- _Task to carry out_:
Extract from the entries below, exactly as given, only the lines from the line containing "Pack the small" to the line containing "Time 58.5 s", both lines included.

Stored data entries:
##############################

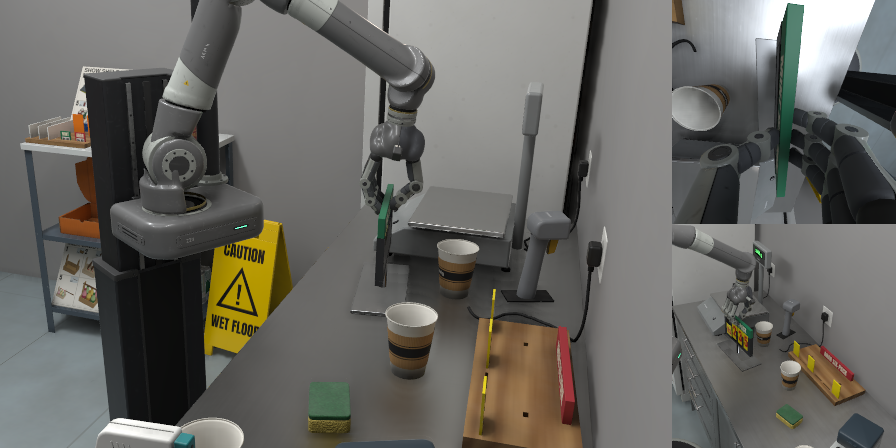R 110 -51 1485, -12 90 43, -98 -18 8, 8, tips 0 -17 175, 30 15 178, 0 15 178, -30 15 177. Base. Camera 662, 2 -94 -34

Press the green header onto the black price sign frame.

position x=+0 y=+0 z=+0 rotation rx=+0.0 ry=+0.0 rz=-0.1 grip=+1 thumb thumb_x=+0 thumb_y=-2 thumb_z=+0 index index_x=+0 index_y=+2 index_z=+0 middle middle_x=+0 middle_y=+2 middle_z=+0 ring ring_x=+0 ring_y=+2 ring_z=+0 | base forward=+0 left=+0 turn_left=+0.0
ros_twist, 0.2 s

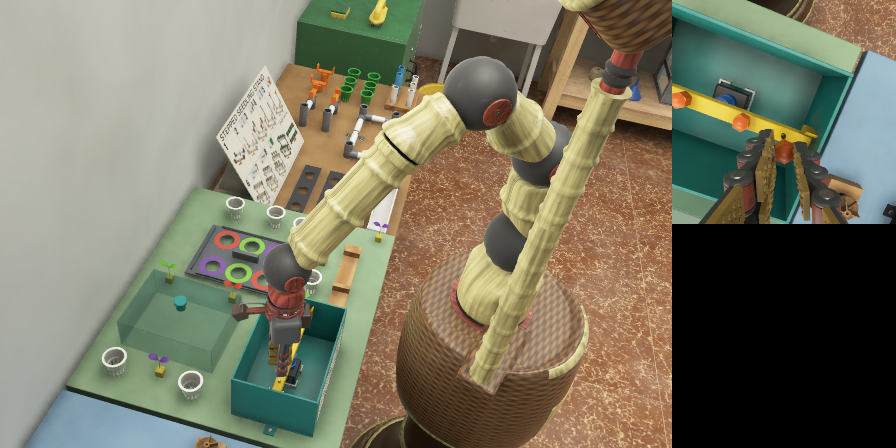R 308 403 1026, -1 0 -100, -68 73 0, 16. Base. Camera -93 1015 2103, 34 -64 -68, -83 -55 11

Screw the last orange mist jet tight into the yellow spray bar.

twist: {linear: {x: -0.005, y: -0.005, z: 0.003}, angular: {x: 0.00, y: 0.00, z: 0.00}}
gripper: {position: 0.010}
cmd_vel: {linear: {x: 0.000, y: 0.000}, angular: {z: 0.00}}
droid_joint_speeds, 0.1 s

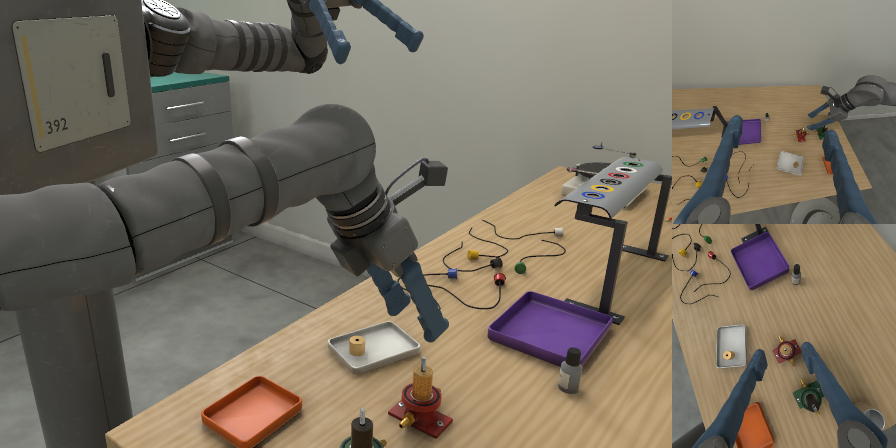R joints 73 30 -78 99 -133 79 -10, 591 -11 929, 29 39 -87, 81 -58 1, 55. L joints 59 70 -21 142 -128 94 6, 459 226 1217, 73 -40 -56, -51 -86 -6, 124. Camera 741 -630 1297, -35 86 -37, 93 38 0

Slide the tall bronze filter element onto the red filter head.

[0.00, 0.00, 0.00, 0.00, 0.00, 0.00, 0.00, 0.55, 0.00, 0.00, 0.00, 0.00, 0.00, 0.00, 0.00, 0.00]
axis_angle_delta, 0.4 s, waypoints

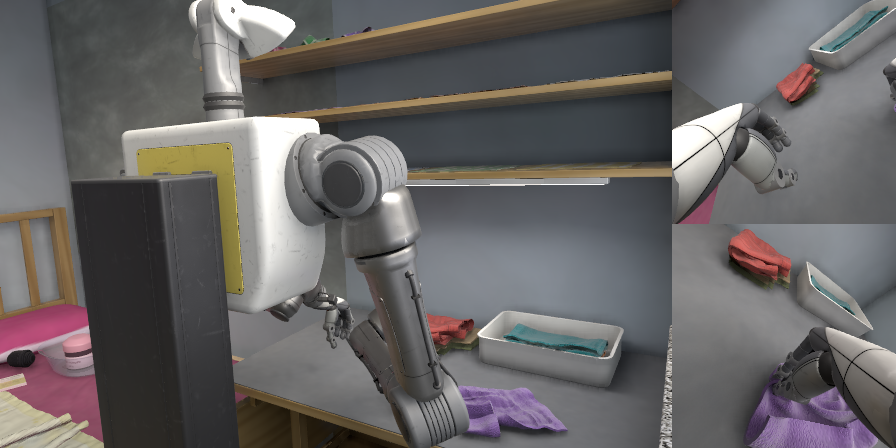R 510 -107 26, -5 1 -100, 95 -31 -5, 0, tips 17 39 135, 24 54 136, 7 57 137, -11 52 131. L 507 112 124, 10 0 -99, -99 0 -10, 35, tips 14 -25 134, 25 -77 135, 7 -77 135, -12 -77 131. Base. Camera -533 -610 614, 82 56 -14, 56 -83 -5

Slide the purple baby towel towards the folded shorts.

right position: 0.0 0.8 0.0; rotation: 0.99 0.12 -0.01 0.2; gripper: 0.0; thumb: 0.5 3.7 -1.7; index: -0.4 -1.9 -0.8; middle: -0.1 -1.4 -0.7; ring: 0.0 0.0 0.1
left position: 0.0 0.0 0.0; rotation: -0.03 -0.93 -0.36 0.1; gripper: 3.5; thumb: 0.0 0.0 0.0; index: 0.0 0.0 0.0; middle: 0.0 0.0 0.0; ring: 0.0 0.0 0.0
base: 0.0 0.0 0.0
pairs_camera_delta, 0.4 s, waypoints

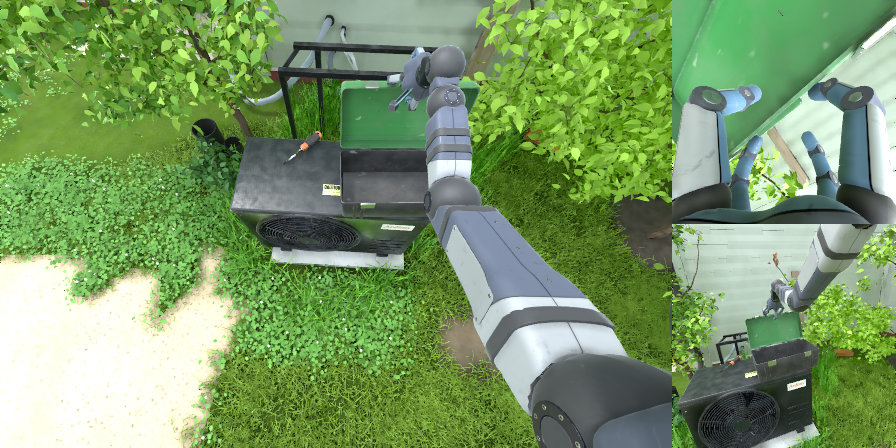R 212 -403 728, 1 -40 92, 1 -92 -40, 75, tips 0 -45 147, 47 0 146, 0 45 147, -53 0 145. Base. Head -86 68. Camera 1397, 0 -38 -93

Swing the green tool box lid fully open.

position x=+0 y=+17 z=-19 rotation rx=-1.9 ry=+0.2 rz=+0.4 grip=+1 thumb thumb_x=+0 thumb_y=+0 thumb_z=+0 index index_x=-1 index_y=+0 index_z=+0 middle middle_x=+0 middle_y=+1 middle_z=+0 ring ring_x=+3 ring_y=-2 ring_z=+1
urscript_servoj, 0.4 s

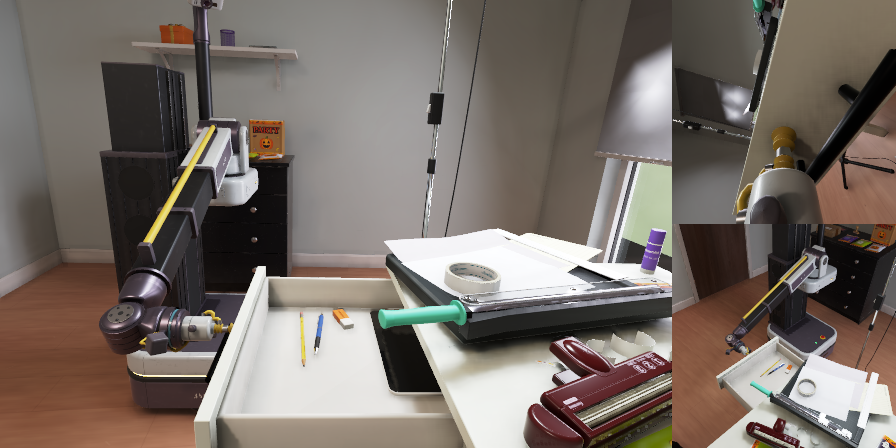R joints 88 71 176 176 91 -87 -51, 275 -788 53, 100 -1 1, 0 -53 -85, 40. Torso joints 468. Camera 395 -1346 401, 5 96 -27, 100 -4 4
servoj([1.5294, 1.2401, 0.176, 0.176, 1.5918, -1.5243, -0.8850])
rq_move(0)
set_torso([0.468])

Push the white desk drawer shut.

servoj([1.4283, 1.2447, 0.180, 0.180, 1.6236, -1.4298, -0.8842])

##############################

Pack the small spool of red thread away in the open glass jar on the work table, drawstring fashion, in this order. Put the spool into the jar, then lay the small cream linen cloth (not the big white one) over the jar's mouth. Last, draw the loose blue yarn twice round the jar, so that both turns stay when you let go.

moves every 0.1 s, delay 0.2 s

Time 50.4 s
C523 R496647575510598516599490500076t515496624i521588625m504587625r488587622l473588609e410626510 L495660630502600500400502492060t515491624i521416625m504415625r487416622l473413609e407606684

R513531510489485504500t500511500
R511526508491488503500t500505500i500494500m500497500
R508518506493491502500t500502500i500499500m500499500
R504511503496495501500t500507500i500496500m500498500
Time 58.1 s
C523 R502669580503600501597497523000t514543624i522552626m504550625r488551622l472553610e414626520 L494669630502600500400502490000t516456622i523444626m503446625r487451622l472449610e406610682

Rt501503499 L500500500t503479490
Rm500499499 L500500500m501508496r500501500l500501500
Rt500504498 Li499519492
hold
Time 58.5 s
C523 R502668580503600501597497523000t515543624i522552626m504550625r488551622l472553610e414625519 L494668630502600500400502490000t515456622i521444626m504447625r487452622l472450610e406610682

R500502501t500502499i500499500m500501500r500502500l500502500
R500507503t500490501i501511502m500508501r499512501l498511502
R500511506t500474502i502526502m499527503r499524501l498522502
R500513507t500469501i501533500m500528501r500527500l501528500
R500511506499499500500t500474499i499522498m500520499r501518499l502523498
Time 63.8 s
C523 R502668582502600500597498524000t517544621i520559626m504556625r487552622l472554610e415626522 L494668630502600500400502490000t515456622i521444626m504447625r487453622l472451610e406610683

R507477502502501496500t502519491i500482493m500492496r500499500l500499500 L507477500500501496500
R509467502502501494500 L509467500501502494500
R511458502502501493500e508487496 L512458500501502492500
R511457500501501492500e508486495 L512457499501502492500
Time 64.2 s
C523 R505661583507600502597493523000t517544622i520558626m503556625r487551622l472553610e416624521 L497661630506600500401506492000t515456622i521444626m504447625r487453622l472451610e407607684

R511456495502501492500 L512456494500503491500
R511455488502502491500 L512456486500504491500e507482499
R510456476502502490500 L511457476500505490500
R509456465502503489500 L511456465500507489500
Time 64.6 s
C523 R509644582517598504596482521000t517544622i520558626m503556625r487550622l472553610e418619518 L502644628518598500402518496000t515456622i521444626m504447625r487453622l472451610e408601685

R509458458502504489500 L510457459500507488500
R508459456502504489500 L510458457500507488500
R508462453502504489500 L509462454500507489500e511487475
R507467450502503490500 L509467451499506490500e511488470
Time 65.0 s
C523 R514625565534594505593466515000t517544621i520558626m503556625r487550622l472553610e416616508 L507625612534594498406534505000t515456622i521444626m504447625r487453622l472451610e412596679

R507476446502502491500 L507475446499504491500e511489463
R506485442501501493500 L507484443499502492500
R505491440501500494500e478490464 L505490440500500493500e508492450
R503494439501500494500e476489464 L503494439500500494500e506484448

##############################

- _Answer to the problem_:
Pack the small spool of red thread away in the open glass jar on the work table, drawstring fashion, in this order. Put the spool into the jar, then lay the small cream linen cloth (not the big white one) over the jar's mouth. Last, draw the loose blue yarn twice round the jar, so that both turns stay when you let go.

moves every 0.1 s, delay 0.2 s

Time 50.4 s
C523 R496647575510598516599490500076t515496624i521588625m504587625r488587622l473588609e410626510 L495660630502600500400502492060t515491624i521416625m504415625r487416622l473413609e407606684

R513531510489485504500t500511500
R511526508491488503500t500505500i500494500m500497500
R508518506493491502500t500502500i500499500m500499500
R504511503496495501500t500507500i500496500m500498500
Time 58.1 s
C523 R502669580503600501597497523000t514543624i522552626m504550625r488551622l472553610e414626520 L494669630502600500400502490000t516456622i523444626m503446625r487451622l472449610e406610682

Rt501503499 L500500500t503479490
Rm500499499 L500500500m501508496r500501500l500501500
Rt500504498 Li499519492
hold
Time 58.5 s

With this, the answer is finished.